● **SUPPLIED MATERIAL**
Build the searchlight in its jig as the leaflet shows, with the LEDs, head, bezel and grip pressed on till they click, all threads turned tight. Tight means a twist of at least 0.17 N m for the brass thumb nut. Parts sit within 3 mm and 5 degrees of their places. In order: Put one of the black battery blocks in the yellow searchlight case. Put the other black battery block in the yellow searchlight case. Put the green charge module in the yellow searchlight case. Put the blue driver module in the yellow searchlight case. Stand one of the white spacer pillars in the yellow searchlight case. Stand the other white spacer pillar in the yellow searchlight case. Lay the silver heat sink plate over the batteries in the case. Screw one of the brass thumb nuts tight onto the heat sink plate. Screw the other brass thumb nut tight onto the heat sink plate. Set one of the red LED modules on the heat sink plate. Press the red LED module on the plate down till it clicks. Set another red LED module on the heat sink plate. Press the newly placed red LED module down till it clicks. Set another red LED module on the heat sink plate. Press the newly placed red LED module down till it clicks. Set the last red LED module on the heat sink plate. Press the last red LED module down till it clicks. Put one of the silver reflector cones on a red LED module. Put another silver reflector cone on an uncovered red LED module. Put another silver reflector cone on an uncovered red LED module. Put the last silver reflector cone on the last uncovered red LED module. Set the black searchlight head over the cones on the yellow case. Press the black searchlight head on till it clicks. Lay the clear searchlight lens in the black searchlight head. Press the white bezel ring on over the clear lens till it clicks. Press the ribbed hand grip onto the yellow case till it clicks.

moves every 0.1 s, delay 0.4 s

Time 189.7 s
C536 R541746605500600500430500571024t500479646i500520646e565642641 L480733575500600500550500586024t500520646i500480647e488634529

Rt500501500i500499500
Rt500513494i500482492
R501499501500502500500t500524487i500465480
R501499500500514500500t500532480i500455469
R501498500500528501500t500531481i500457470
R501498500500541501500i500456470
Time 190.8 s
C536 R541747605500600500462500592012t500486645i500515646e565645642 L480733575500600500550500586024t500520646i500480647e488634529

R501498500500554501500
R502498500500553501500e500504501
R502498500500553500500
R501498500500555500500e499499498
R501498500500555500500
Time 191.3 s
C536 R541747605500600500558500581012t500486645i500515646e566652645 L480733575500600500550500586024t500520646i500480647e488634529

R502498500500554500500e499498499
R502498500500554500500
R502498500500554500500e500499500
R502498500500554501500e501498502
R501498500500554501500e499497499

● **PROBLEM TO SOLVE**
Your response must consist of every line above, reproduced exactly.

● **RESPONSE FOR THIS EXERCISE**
Build the searchlight in its jig as the leaflet shows, with the LEDs, head, bezel and grip pressed on till they click, all threads turned tight. Tight means a twist of at least 0.17 N m for the brass thumb nut. Parts sit within 3 mm and 5 degrees of their places. In order: Put one of the black battery blocks in the yellow searchlight case. Put the other black battery block in the yellow searchlight case. Put the green charge module in the yellow searchlight case. Put the blue driver module in the yellow searchlight case. Stand one of the white spacer pillars in the yellow searchlight case. Stand the other white spacer pillar in the yellow searchlight case. Lay the silver heat sink plate over the batteries in the case. Screw one of the brass thumb nuts tight onto the heat sink plate. Screw the other brass thumb nut tight onto the heat sink plate. Set one of the red LED modules on the heat sink plate. Press the red LED module on the plate down till it clicks. Set another red LED module on the heat sink plate. Press the newly placed red LED module down till it clicks. Set another red LED module on the heat sink plate. Press the newly placed red LED module down till it clicks. Set the last red LED module on the heat sink plate. Press the last red LED module down till it clicks. Put one of the silver reflector cones on a red LED module. Put another silver reflector cone on an uncovered red LED module. Put another silver reflector cone on an uncovered red LED module. Put the last silver reflector cone on the last uncovered red LED module. Set the black searchlight head over the cones on the yellow case. Press the black searchlight head on till it clicks. Lay the clear searchlight lens in the black searchlight head. Press the white bezel ring on over the clear lens till it clicks. Press the ribbed hand grip onto the yellow case till it clicks.

moves every 0.1 s, delay 0.4 s

Time 189.7 s
C536 R541746605500600500430500571024t500479646i500520646e565642641 L480733575500600500550500586024t500520646i500480647e488634529

Rt500501500i500499500
Rt500513494i500482492
R501499501500502500500t500524487i500465480
R501499500500514500500t500532480i500455469
R501498500500528501500t500531481i500457470
R501498500500541501500i500456470
Time 190.8 s
C536 R541747605500600500462500592012t500486645i500515646e565645642 L480733575500600500550500586024t500520646i500480647e488634529

R501498500500554501500
R502498500500553501500e500504501
R502498500500553500500
R501498500500555500500e499499498
R501498500500555500500
Time 191.3 s
C536 R541747605500600500558500581012t500486645i500515646e566652645 L480733575500600500550500586024t500520646i500480647e488634529

R502498500500554500500e499498499
R502498500500554500500
R502498500500554500500e500499500
R502498500500554501500e501498502
R501498500500554501500e499497499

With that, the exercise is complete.